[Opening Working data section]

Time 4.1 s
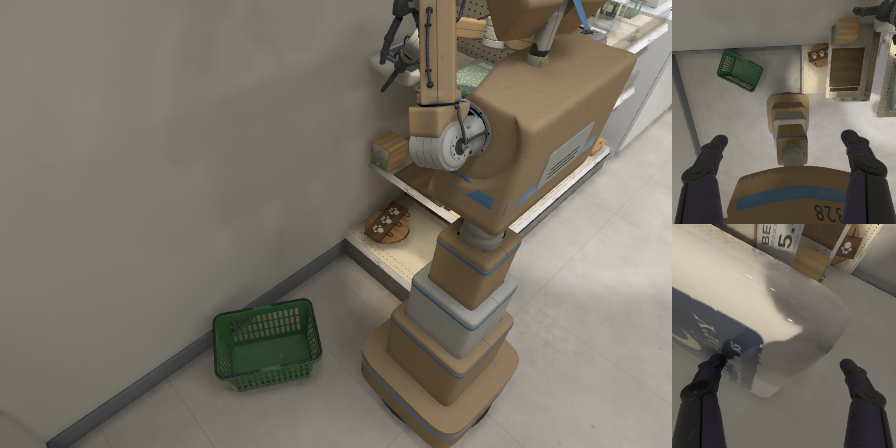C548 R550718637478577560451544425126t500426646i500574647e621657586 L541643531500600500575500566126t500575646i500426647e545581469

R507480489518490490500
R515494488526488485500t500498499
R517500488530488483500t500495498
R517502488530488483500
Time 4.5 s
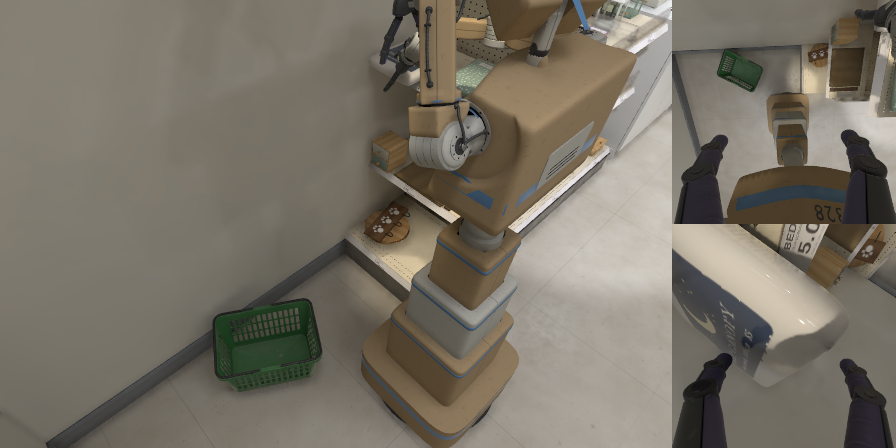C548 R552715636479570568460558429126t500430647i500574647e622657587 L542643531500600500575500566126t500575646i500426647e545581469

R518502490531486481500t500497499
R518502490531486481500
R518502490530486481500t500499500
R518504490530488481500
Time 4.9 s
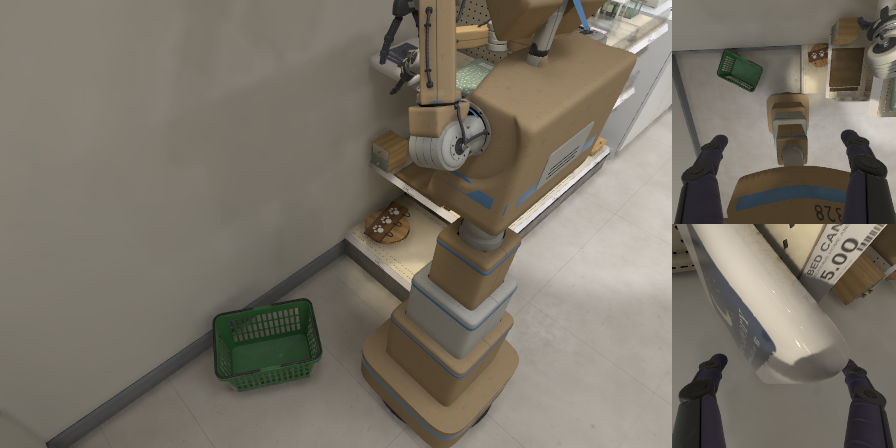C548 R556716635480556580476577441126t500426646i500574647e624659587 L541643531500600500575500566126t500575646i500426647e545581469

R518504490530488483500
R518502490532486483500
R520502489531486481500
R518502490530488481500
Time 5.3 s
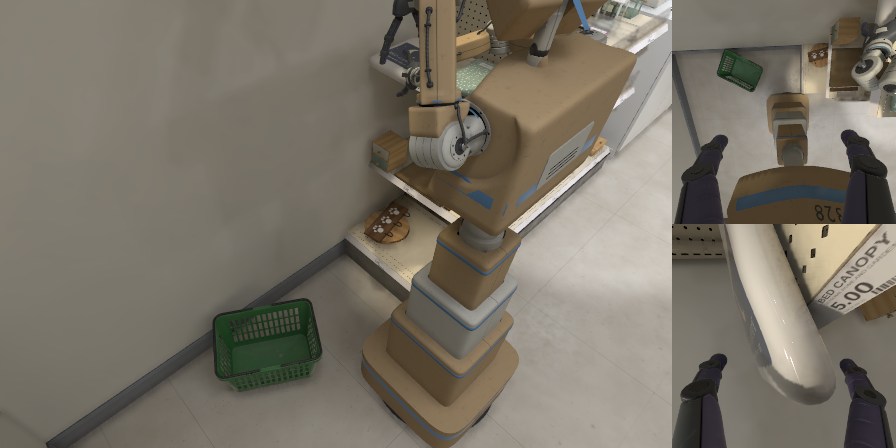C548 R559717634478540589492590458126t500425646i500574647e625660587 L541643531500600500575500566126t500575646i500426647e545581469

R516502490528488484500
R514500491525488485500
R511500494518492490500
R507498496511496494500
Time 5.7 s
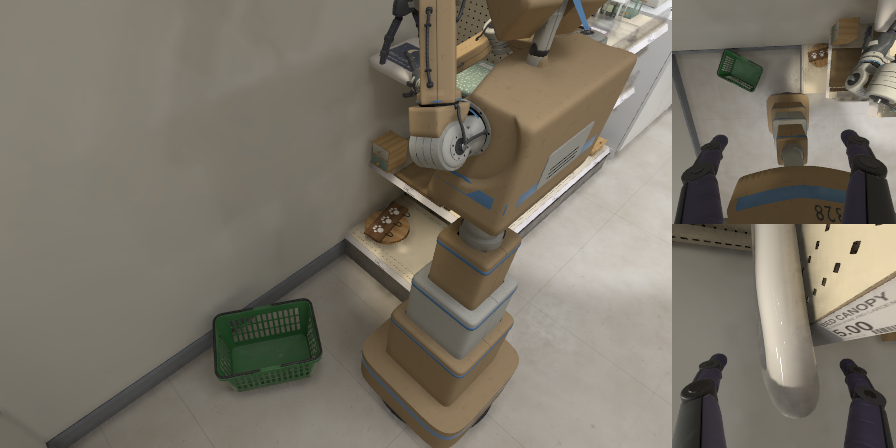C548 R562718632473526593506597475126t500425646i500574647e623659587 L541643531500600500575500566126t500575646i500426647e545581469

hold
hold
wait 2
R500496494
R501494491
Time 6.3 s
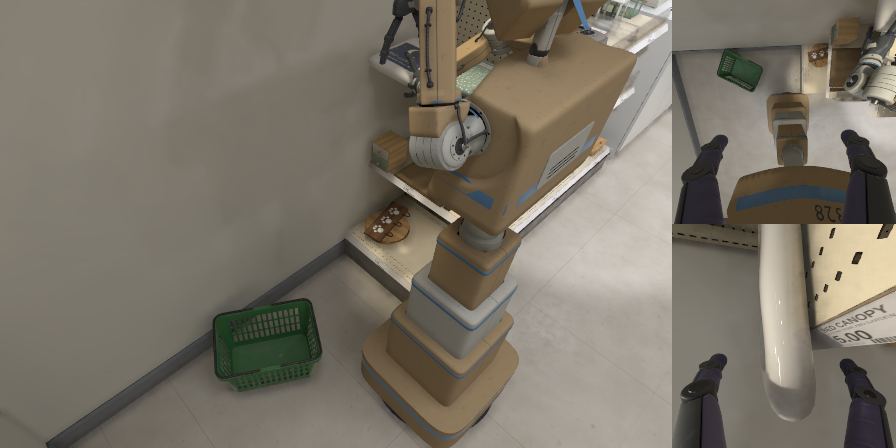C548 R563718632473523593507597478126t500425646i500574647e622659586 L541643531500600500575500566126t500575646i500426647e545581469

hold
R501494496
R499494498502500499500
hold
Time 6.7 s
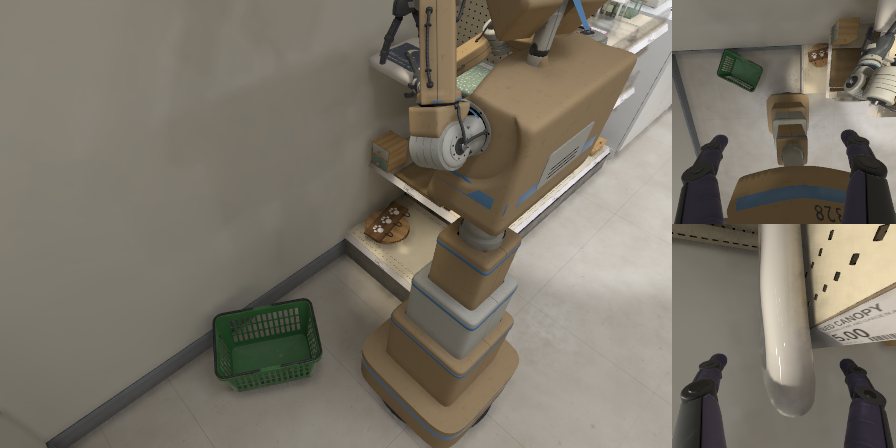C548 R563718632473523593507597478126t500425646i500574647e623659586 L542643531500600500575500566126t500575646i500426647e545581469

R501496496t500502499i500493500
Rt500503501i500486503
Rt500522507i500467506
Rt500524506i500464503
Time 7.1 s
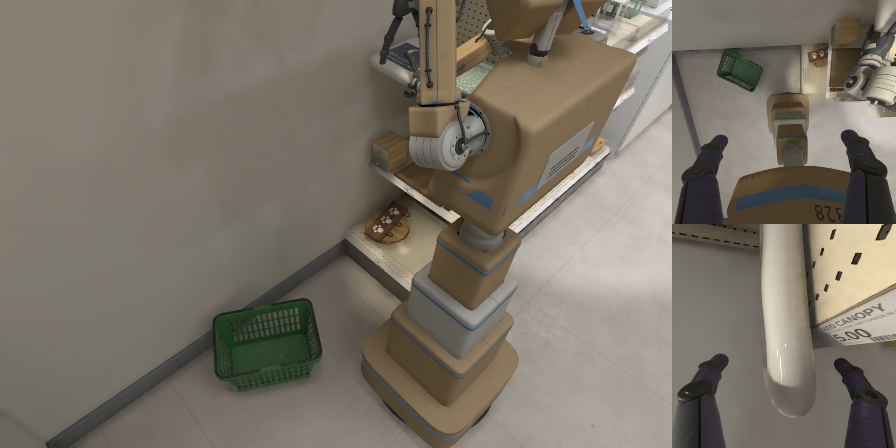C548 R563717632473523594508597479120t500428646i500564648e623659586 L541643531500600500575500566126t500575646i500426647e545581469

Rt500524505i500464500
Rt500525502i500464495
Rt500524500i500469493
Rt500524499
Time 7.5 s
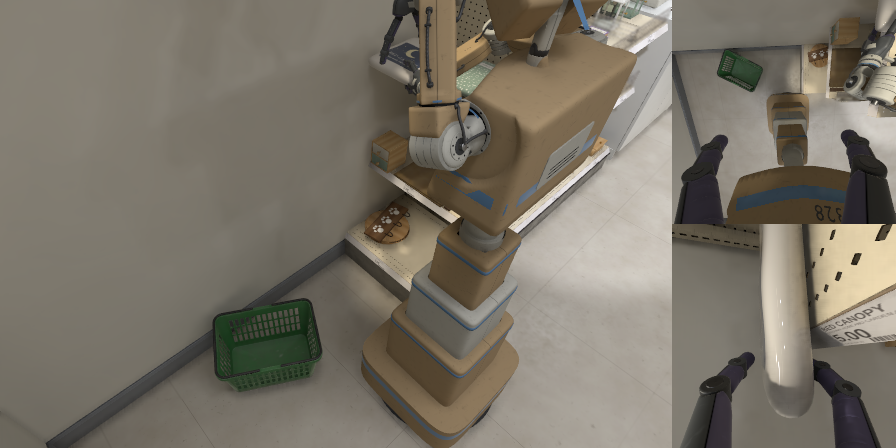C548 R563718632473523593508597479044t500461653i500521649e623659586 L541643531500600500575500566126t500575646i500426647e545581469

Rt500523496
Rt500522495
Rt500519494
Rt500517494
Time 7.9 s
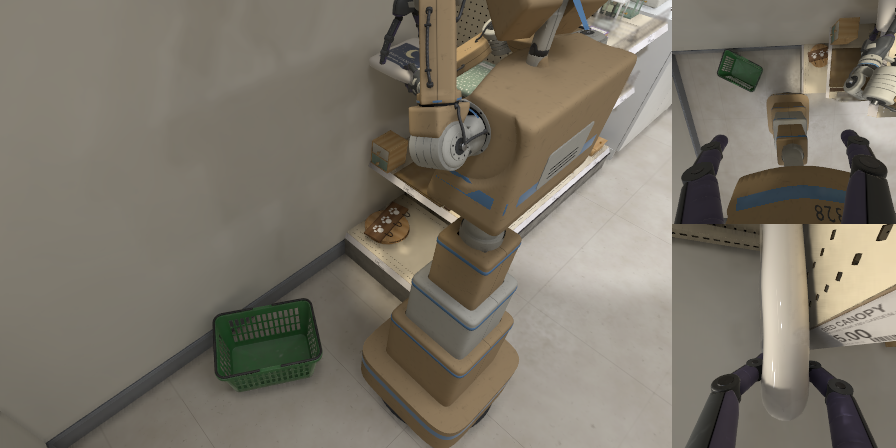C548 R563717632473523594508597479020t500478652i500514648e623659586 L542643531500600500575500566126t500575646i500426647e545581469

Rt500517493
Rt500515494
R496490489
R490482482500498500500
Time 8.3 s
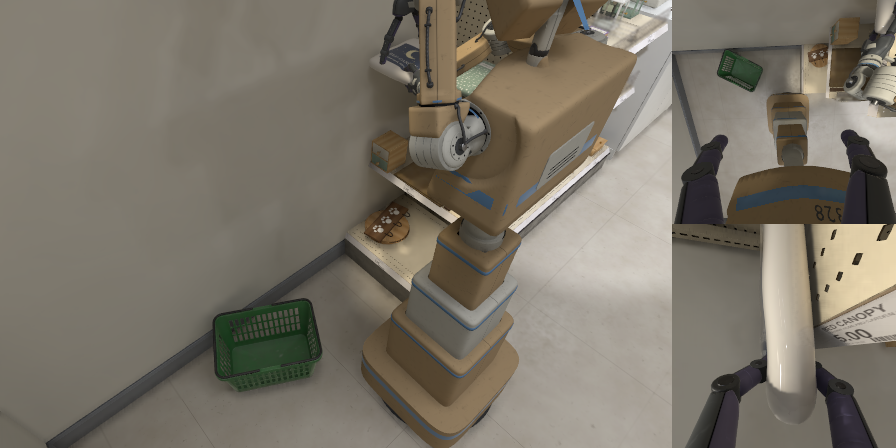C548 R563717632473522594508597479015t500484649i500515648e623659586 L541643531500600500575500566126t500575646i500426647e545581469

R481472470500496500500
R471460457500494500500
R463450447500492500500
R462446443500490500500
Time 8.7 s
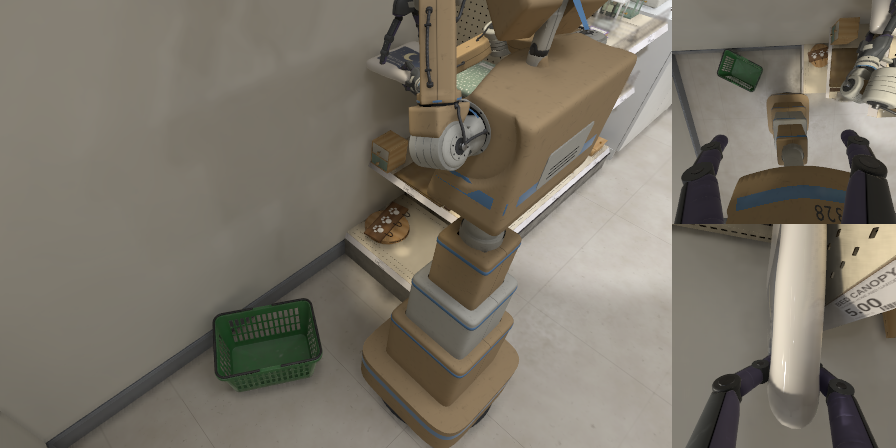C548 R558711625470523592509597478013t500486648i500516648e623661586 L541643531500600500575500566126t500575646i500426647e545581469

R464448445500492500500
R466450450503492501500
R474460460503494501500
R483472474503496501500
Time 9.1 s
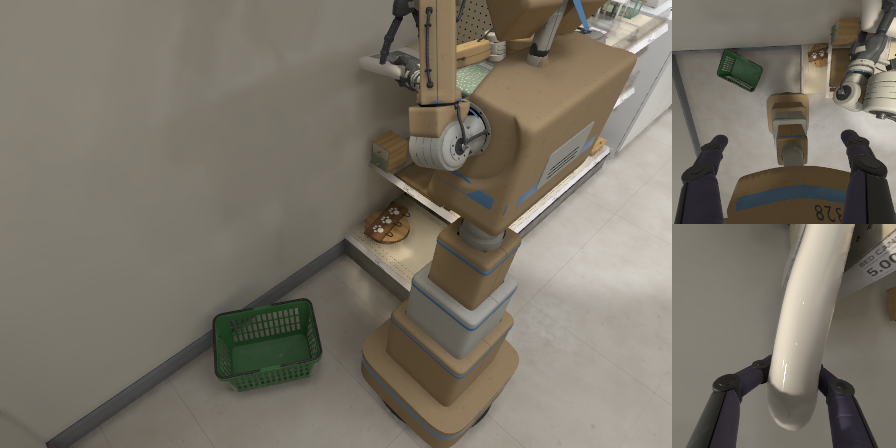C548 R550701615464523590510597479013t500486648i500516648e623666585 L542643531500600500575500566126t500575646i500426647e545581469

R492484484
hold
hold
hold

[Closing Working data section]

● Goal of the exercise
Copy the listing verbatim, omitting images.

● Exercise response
Time 4.1 s
C548 R550718637478577560451544425126t500426646i500574647e621657586 L541643531500600500575500566126t500575646i500426647e545581469

R507480489518490490500
R515494488526488485500t500498499
R517500488530488483500t500495498
R517502488530488483500
Time 4.5 s
C548 R552715636479570568460558429126t500430647i500574647e622657587 L542643531500600500575500566126t500575646i500426647e545581469

R518502490531486481500t500497499
R518502490531486481500
R518502490530486481500t500499500
R518504490530488481500
Time 4.9 s
C548 R556716635480556580476577441126t500426646i500574647e624659587 L541643531500600500575500566126t500575646i500426647e545581469

R518504490530488483500
R518502490532486483500
R520502489531486481500
R518502490530488481500
Time 5.3 s
C548 R559717634478540589492590458126t500425646i500574647e625660587 L541643531500600500575500566126t500575646i500426647e545581469

R516502490528488484500
R514500491525488485500
R511500494518492490500
R507498496511496494500
Time 5.7 s
C548 R562718632473526593506597475126t500425646i500574647e623659587 L541643531500600500575500566126t500575646i500426647e545581469

hold
hold
wait 2
R500496494
R501494491
Time 6.3 s
C548 R563718632473523593507597478126t500425646i500574647e622659586 L541643531500600500575500566126t500575646i500426647e545581469

hold
R501494496
R499494498502500499500
hold
Time 6.7 s
C548 R563718632473523593507597478126t500425646i500574647e623659586 L542643531500600500575500566126t500575646i500426647e545581469

R501496496t500502499i500493500
Rt500503501i500486503
Rt500522507i500467506
Rt500524506i500464503
Time 7.1 s
C548 R563717632473523594508597479120t500428646i500564648e623659586 L541643531500600500575500566126t500575646i500426647e545581469

Rt500524505i500464500
Rt500525502i500464495
Rt500524500i500469493
Rt500524499
Time 7.5 s
C548 R563718632473523593508597479044t500461653i500521649e623659586 L541643531500600500575500566126t500575646i500426647e545581469

Rt500523496
Rt500522495
Rt500519494
Rt500517494
Time 7.9 s
C548 R563717632473523594508597479020t500478652i500514648e623659586 L542643531500600500575500566126t500575646i500426647e545581469

Rt500517493
Rt500515494
R496490489
R490482482500498500500
Time 8.3 s
C548 R563717632473522594508597479015t500484649i500515648e623659586 L541643531500600500575500566126t500575646i500426647e545581469

R481472470500496500500
R471460457500494500500
R463450447500492500500
R462446443500490500500
Time 8.7 s
C548 R558711625470523592509597478013t500486648i500516648e623661586 L541643531500600500575500566126t500575646i500426647e545581469

R464448445500492500500
R466450450503492501500
R474460460503494501500
R483472474503496501500
Time 9.1 s
C548 R550701615464523590510597479013t500486648i500516648e623666585 L542643531500600500575500566126t500575646i500426647e545581469

R492484484
hold
hold
hold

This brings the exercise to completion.